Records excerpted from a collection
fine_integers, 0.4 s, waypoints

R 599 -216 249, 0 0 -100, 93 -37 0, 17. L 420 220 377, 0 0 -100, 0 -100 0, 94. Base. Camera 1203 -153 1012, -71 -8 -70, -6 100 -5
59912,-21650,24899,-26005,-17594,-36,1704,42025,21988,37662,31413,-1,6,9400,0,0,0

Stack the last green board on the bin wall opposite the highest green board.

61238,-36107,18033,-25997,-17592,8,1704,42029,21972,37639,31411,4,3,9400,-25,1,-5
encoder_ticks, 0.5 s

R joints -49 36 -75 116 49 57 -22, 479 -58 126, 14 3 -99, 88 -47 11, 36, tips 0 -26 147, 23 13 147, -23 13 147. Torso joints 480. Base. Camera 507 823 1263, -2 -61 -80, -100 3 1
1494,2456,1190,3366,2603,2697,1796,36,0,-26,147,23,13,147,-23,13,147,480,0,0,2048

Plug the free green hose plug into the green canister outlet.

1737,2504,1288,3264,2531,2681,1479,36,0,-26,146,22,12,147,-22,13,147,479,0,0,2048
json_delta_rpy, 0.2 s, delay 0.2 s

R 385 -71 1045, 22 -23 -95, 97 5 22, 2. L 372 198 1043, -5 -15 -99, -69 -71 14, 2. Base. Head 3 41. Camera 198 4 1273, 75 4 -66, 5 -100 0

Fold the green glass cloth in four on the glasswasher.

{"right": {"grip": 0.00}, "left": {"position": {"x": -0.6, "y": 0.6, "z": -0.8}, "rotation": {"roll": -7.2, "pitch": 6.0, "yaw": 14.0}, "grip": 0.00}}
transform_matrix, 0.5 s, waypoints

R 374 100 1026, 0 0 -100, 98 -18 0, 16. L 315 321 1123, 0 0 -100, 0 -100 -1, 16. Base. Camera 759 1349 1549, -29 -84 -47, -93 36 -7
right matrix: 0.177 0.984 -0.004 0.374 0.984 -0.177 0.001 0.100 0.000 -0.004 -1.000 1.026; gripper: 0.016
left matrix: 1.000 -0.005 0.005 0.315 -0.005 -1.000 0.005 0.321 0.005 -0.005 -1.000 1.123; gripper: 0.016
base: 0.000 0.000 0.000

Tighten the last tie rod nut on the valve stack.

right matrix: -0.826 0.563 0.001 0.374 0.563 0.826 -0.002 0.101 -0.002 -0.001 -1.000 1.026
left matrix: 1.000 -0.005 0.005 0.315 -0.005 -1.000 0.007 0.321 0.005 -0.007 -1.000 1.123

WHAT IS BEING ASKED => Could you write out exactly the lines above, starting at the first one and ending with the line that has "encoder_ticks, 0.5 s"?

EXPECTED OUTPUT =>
fine_integers, 0.4 s, waypoints

R 599 -216 249, 0 0 -100, 93 -37 0, 17. L 420 220 377, 0 0 -100, 0 -100 0, 94. Base. Camera 1203 -153 1012, -71 -8 -70, -6 100 -5
59912,-21650,24899,-26005,-17594,-36,1704,42025,21988,37662,31413,-1,6,9400,0,0,0

Stack the last green board on the bin wall opposite the highest green board.

61238,-36107,18033,-25997,-17592,8,1704,42029,21972,37639,31411,4,3,9400,-25,1,-5
encoder_ticks, 0.5 s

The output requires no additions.